Government-backed loan scheme
A new government-backed loan scheme will replace the CBILS and bounce back loans.
This is essentially providing lenders with a guarantee of 80% on loans between £25,000 and £10 million. What that effectively does is give the lenders confidence to continue providing finance to UK businesses, including dental practices.
It’s open to all businesses, including those who have been receiving support under the existing COVID loan schemes. It will run from 6 April until the end of the year.
In addition to the changes for businesses, there are several changes to personal tax arrangements that affect everybody. So this is also pertinent to dentists.
- Stamp duty – for those looking to buy a home or move home, the stamp duty holiday is extended and the nil rate band will remain at £500k until the 30 June 2021. This is great for people who are moving home in this timeframe. That means if they are buying a house up to half a million pounds, they can save up to £15,000 on stamp duty.

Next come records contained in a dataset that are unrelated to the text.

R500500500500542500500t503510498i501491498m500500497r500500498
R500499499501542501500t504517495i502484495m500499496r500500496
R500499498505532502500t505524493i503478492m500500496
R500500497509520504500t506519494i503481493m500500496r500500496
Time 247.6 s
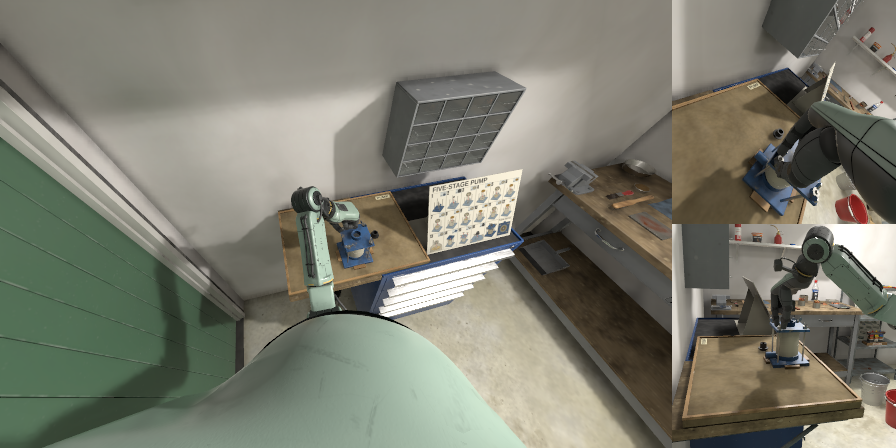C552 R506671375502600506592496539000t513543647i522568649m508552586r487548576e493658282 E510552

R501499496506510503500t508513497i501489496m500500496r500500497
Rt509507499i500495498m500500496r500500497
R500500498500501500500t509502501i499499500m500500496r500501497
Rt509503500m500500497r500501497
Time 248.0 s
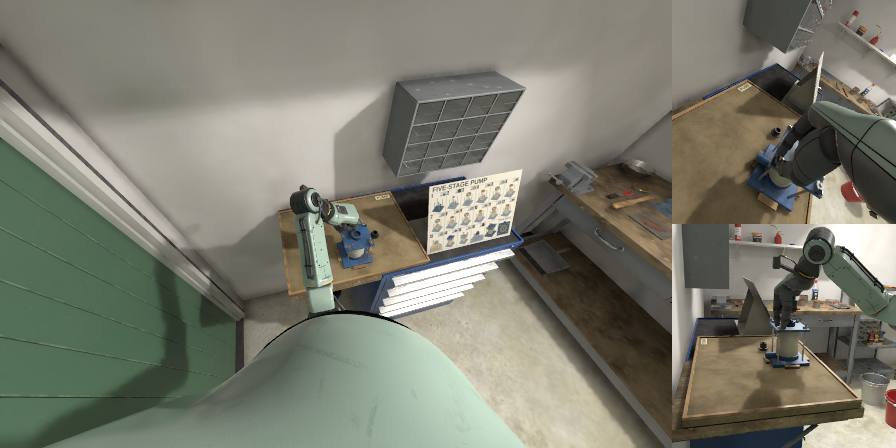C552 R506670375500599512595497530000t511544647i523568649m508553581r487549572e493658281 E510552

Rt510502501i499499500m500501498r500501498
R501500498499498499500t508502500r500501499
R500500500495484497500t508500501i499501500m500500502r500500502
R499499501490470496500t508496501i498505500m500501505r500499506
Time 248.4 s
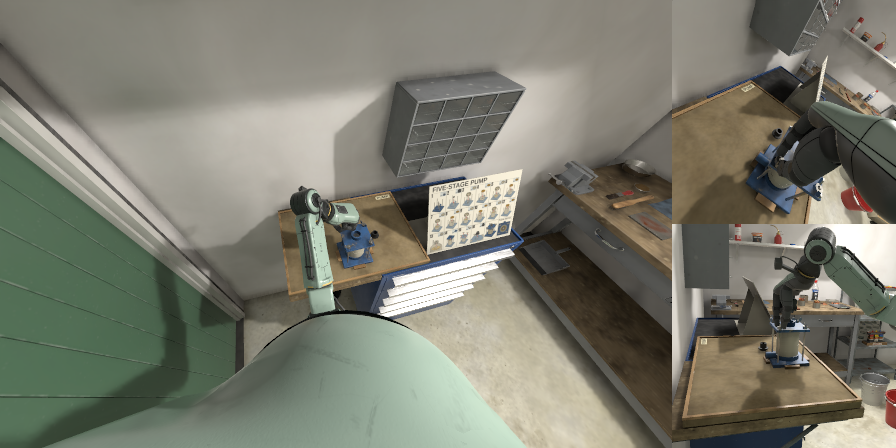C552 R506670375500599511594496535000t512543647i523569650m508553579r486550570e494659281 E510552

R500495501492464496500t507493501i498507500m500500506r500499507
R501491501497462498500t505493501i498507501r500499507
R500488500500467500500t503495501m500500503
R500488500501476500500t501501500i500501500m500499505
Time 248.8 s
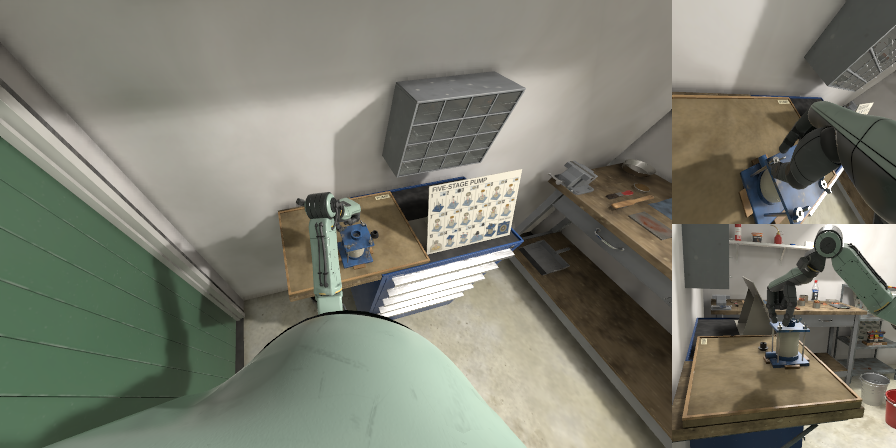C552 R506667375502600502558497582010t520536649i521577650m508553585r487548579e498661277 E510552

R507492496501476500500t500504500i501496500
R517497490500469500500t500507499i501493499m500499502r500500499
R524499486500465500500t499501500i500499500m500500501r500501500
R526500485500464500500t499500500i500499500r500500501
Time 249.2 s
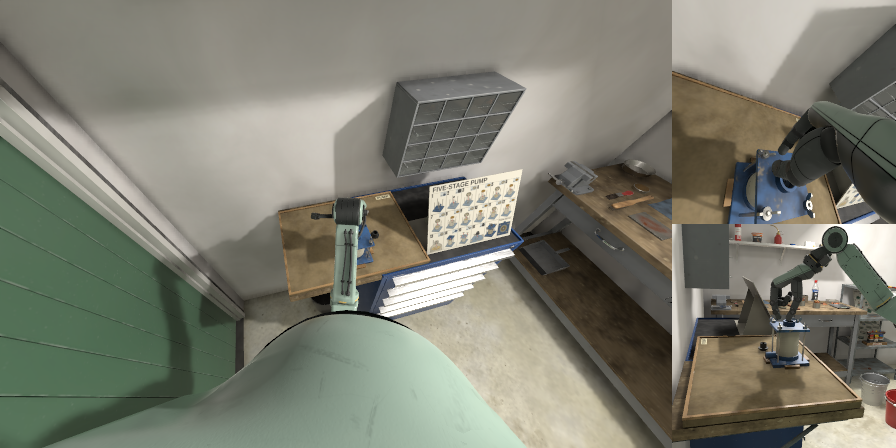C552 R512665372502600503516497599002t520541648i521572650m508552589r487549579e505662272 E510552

From 1 July 2021, the nil rate band will reduce from half a million down to £250,000, until the 30 September 2021. Before returning to £125,000 on 1 October
- Inheritance tax – the IHT nil rate band will remain frozen until April 2026. So although this gives some certainty to making financial plans, it ultimately means that people will pay more in tax
- Income tax – personal allowances and thresholds will increase in line with inflation in April 2021. But they will then freeze at that level until April 2026
- Capital gains tax – the annual exemption allowance is frozen at £12,300 until April 2026 as well. This means again that people will potentially pay more tax than they were expecting over the next few years
- ISA subscriptions – those people that are looking to save, it’s probably worth mentioning that ISA subscription limits will remain unchanged for the 2021/22 tax year.
The Chancellor has announced that the government will maintain the lifetime allowance at its current level of £1,073,100 until April 2026.
This is very unwelcome for dentists and indeed any high earning individuals. Particularly those who are approaching the end of their careers and are looking forward to retirement by utilising their pensions.
We were previously expecting that the lifetime allowance would continue to increase in line with inflation. This decision now potentially risks discouraging people saving towards their retirement. It creates a much less favourable tax regime for pension savers.
Dentists who are part of the NHS pension scheme should plan carefully. Company schemes are worth a lot more than people imagine, making it much easier to breach this allowance than most believe.
You should approach a dental specialist financial adviser to review your pension planning. Particularly if you are high earning and approaching retirement.
What does the future look like for dentists and dental practices?
There is still a high demand for dentists, particularly at the present time as a result of the pandemic.
Some of the budget changes such as super deduction, the furlough scheme and self-employed support can clearly help some dentists.
Unfortunately, the tax changes relating to corporation tax and the freezing of allowances could potentially create additional financial pressure to some dental surgeries, with similar pressure being felt across the UK.
On this basis, it is possible that some dentists may seek to gain more control over their income and fees. They may therefore make a move towards private dentistry and investigate patient payment plans.